Seulement voilà, si ces entreprises stockent vos données ce n’est pas pour rien. Leur but étant de les utiliser afin d’améliorer leur service ou d’augmenter leurs recettes. Par exemple, chacune des données que vous donnez à Netflix de façon inconsciente (L’heure à laquelle vous regardez vos series, les series que vous n’avez pas regardés en totalité etc. …) permettront d’améliorer leur service afin de vous proposer des films et séries les plus proches possible de vos gouts. Le problème c’est que ces données ne peuvent pas être calculées par un humain tellement celles-ci sont nombreuses.

Prenez Youtube, chaque vidéo doit être contrôlée afin de vérifier qu’elle n’utilise pas de vidéos ou musiques qui ne sont pas libre de droit. Il serai impossible pour un humain de réaliser cette tache quand on sait que chaque minute, 400 heures de vidéos sont uploadée chaque minute sur la plateforme. C’est pour répondre à cette problématique que les géants du numérique ont développé des algorithmes d’intelligence artificielle capable de réaliser ces tâches en un temps-record.

Du coup si on résume, les acteurs de l’intelligence artificielle sont des géants qui ont créé cette technologie pour traiter les données qu’ils collectent. Et quand on voit les malversations de certains GAFAM vis-à-vis des données personnelles on peut vite comprendre pourquoi l’intelligence artificielle jouit d’une mauvaise réputation.

Le verre à moitié plein

Du coup l’intelligence artificielle c’est le mal ou pas ? Je pense que non. Pour moi c’est un peu comme Albert Einstein. Peut-on le condamner des atrocités de la bombe nucléaire, possible entre autres grâce à ses travaux et sa célèbre formule e = mc2 ?

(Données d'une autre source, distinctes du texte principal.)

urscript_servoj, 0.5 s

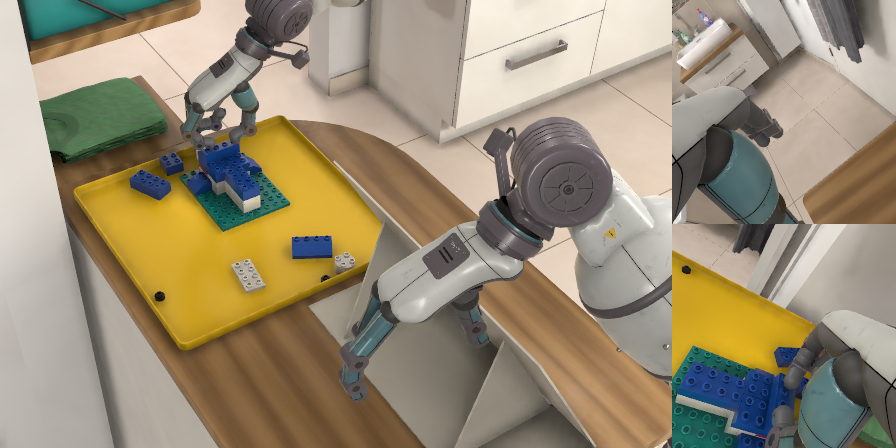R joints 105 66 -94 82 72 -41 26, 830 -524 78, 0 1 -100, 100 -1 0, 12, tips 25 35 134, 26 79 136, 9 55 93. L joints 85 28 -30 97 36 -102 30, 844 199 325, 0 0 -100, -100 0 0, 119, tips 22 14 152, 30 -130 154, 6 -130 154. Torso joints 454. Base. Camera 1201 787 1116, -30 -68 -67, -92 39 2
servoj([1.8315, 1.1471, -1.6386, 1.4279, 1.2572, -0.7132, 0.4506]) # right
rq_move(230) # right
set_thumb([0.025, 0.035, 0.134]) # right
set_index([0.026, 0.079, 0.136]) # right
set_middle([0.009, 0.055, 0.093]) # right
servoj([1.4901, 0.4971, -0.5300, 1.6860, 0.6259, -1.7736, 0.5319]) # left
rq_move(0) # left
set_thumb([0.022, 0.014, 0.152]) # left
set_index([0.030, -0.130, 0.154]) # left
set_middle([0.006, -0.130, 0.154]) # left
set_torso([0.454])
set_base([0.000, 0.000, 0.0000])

Ce qu’il faut condamner ce n’est pas la technologie mais plutôt que l’on en fait. Utiliser l’intelligence artificielle pour créer des armes militaires comme des drones où pour influencer le comportement de ses utilisateurs est effectivement une mauvaise chose.

Mais n’oublions pas qu’elle peut aussi grandement améliorer le quotidien de beaucoup de personnes notamment dans le domaine de l’accessibilité. Par exemple Seeing AI est une application qui permet de décrire à un aveugle l’environnement dans lequel il se trouve. Sans intelligence artificielle capable d’analyser des images, ce genre d’application ne pourrait pas exister.

Autre point, l’intelligence artificielle peut apporter des progrès dans le domaine de la santé comme dans la détection de cancers, avec un temps d’analyse extrêmement rapide et précis.

Le mot de la fin

Si vous aviez trois choses à retenir :

  1. Que vous soyez une start-up, une TPE ou un géant industriel, l’intelligence artificielle sera au coeur de vos préoccupations dans un avenir proche.
  2. Il faut savoir différencier l’intelligence artificielle des films (IA forte ) de la réalité (IA faible)
  3. Le problème n’est pas la technologie mais la façon dont on l’utilise.